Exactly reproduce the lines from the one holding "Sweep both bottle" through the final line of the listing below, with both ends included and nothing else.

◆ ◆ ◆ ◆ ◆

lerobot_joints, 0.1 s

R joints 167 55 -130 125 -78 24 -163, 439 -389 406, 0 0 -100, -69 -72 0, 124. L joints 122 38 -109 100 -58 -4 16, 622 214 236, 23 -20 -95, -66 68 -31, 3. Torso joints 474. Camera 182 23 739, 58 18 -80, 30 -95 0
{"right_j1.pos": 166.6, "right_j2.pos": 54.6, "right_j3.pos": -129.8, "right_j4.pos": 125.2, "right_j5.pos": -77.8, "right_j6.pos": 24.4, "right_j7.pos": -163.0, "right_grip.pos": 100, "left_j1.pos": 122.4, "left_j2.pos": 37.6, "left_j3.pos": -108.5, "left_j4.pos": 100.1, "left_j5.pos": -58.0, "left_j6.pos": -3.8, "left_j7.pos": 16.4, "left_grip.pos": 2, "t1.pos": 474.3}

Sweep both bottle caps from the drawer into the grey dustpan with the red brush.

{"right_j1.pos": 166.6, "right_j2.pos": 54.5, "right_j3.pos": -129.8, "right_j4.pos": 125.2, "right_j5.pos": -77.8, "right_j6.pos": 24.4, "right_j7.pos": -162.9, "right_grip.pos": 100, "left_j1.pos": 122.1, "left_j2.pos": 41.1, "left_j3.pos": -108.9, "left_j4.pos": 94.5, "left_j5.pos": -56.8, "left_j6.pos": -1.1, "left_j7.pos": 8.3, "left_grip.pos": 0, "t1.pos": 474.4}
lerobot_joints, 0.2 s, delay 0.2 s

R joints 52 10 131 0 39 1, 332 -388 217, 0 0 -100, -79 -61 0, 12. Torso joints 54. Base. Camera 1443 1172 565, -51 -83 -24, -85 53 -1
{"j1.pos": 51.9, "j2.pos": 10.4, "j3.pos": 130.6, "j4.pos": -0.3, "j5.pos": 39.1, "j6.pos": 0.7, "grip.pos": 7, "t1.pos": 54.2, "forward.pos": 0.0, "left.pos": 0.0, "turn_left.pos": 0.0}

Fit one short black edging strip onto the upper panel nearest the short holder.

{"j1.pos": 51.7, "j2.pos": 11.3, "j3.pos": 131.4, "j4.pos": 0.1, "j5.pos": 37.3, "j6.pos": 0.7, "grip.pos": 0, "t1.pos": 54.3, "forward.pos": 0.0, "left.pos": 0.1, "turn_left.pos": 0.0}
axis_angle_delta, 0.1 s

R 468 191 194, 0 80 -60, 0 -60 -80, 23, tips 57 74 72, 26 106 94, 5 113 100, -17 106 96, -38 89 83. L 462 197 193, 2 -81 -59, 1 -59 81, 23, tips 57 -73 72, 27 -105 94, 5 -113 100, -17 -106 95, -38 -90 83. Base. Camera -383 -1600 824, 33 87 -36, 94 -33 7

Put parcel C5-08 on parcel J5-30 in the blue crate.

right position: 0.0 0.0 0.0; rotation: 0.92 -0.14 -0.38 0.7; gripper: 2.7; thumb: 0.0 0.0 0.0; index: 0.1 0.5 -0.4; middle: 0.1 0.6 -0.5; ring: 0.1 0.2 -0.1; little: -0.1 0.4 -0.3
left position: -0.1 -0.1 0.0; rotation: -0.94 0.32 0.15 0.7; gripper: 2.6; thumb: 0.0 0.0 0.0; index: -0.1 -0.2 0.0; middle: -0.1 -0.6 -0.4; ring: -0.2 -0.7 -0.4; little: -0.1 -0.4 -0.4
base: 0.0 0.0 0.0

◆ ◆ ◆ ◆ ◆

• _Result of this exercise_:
Sweep both bottle caps from the drawer into the grey dustpan with the red brush.

{"right_j1.pos": 166.6, "right_j2.pos": 54.5, "right_j3.pos": -129.8, "right_j4.pos": 125.2, "right_j5.pos": -77.8, "right_j6.pos": 24.4, "right_j7.pos": -162.9, "right_grip.pos": 100, "left_j1.pos": 122.1, "left_j2.pos": 41.1, "left_j3.pos": -108.9, "left_j4.pos": 94.5, "left_j5.pos": -56.8, "left_j6.pos": -1.1, "left_j7.pos": 8.3, "left_grip.pos": 0, "t1.pos": 474.4}
lerobot_joints, 0.2 s, delay 0.2 s

R joints 52 10 131 0 39 1, 332 -388 217, 0 0 -100, -79 -61 0, 12. Torso joints 54. Base. Camera 1443 1172 565, -51 -83 -24, -85 53 -1
{"j1.pos": 51.9, "j2.pos": 10.4, "j3.pos": 130.6, "j4.pos": -0.3, "j5.pos": 39.1, "j6.pos": 0.7, "grip.pos": 7, "t1.pos": 54.2, "forward.pos": 0.0, "left.pos": 0.0, "turn_left.pos": 0.0}

Fit one short black edging strip onto the upper panel nearest the short holder.

{"j1.pos": 51.7, "j2.pos": 11.3, "j3.pos": 131.4, "j4.pos": 0.1, "j5.pos": 37.3, "j6.pos": 0.7, "grip.pos": 0, "t1.pos": 54.3, "forward.pos": 0.0, "left.pos": 0.1, "turn_left.pos": 0.0}
axis_angle_delta, 0.1 s

R 468 191 194, 0 80 -60, 0 -60 -80, 23, tips 57 74 72, 26 106 94, 5 113 100, -17 106 96, -38 89 83. L 462 197 193, 2 -81 -59, 1 -59 81, 23, tips 57 -73 72, 27 -105 94, 5 -113 100, -17 -106 95, -38 -90 83. Base. Camera -383 -1600 824, 33 87 -36, 94 -33 7

Put parcel C5-08 on parcel J5-30 in the blue crate.

right position: 0.0 0.0 0.0; rotation: 0.92 -0.14 -0.38 0.7; gripper: 2.7; thumb: 0.0 0.0 0.0; index: 0.1 0.5 -0.4; middle: 0.1 0.6 -0.5; ring: 0.1 0.2 -0.1; little: -0.1 0.4 -0.3
left position: -0.1 -0.1 0.0; rotation: -0.94 0.32 0.15 0.7; gripper: 2.6; thumb: 0.0 0.0 0.0; index: -0.1 -0.2 0.0; middle: -0.1 -0.6 -0.4; ring: -0.2 -0.7 -0.4; little: -0.1 -0.4 -0.4
base: 0.0 0.0 0.0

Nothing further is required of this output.